Un centenar de curas ‘rojos’ pasaron en el
franquismo por la cárcel para religiosos de Zamora
La juez argentina que investiga los
crímenes de la dictadura escuchará su caso en Buenos Aires
Cuatro de las personas que
estuvieron presas en la cárcel de Zamora. / txetxu berruezo
Ya ni se
acuerdan de la última vez que pisaron una iglesia, aunque una vez pertenecieron
a ella.
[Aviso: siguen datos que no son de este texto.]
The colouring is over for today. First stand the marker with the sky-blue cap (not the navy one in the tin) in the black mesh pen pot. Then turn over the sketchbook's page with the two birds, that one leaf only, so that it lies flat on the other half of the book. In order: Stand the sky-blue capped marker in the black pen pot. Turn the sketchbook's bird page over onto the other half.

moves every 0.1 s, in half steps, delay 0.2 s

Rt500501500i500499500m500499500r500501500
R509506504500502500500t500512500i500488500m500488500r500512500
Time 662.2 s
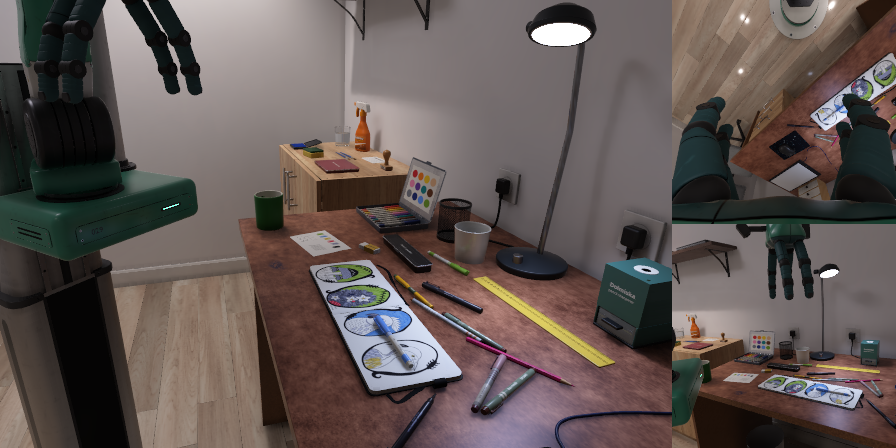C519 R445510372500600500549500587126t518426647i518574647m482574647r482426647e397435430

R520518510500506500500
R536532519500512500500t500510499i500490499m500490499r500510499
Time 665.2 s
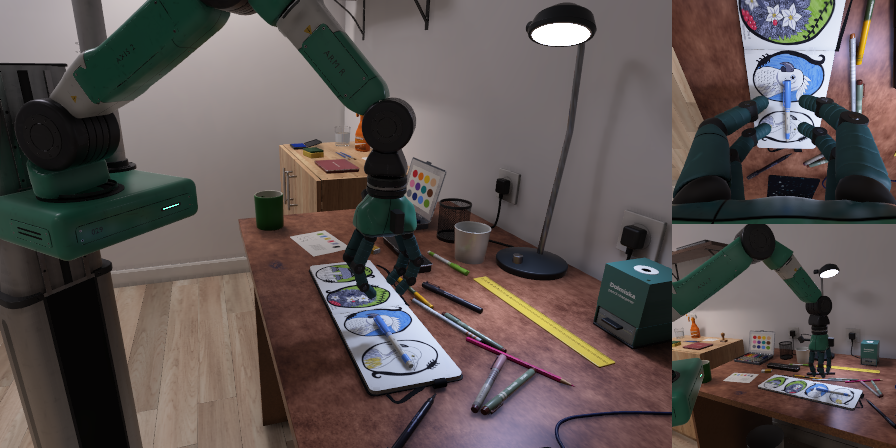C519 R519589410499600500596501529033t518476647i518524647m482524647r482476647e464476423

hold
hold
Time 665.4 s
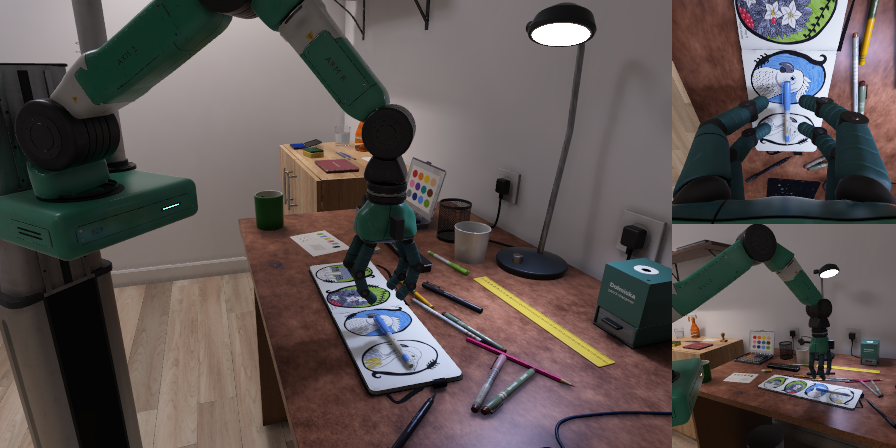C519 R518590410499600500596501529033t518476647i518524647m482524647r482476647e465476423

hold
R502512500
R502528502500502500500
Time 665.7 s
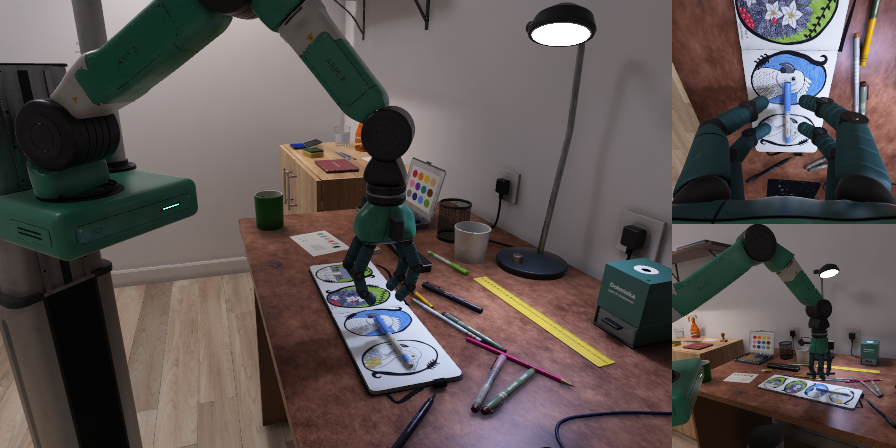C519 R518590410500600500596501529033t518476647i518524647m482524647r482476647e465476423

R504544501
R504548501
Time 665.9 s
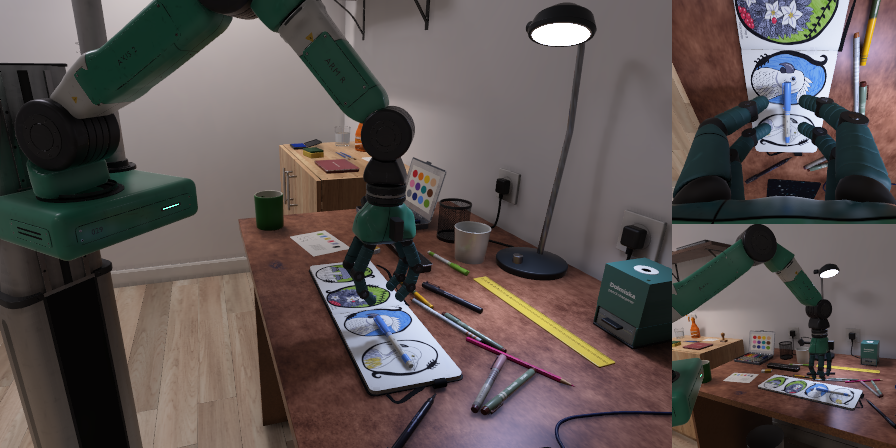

Alberto Gabikagogeaskoa (76 años), Juan Mari Zulaika (71), Julen
Kalzada (78) y Josu Naberan (72) fueron curas en la dictadura franquista,
cuatro del centenar que entre 1968 y 1977 habitaron la única prisión española
para sacerdotes: la cárcel concordataria de Zamora, creada “para aislar [del
resto de religiosos y de los presos políticos] a los curas que se habían salido
del redil, los que no apoyaban que la Iglesia fuera del brazo de Franco, los
que habían tomado contacto con las barriadas obreras y se habían situado del
lado del pobre, del oprimido”, explica el catedrático de historia Julián
Casanova (La Iglesia de Franco, 2001).
Gabikagogeaskoa,
Zulaika, Kalzada y Naberan se han sumado con otros 12 compañeros a la querella
argentina contra los crímenes del franquismo. De los 16, solo dos
siguieron siendo curas al salir en libertad. Franco, aquel caudillo por la
gracia de Dios, y la cárcel aniquilaron su vocación religiosa. Por eso a estos
cuatro hombres que un día vistieron sotana les cuesta recordar la última vez
que pisaron una iglesia.
“Yo iba a un
colegio de frailes. A los 10 años nos pasaron un papel preguntándonos si
queríamos ir al seminario. Yo puse que sí. Es la decisión que ha marcado mi
vida”, explica Zulaika. “Después empecé a tener dudas, a leer teología de la
liberación..., la cárcel precipitó mi salida de la Iglesia. Los obispos nos
vendieron vilmente”.
El
concordato firmado en 1953 entre España y el Vaticano establecía que los curas
no podían ir a una cárcel convencional. “Las penas de privación de libertad
serán cumplidas en una casa eclesiástica o religiosa (...) o, al menos, en
locales distintos de los que se destinan a los seglares”. Varios de los
sacerdotes que terminaron en la prisión de Zamora habían sido recluidos antes en
conventos, pero la solución no convenció ni al Régimen ni a la Iglesia porque
no era fácil encontrar conventos dispuestos, y los que sí aceptaban a los
díscolos no imponían la suficiente disciplina. Gabikagogeaskoa recuerda, por
ejemplo, recibir peregrinaciones de visitas en el que fue recluido, en Dueñas.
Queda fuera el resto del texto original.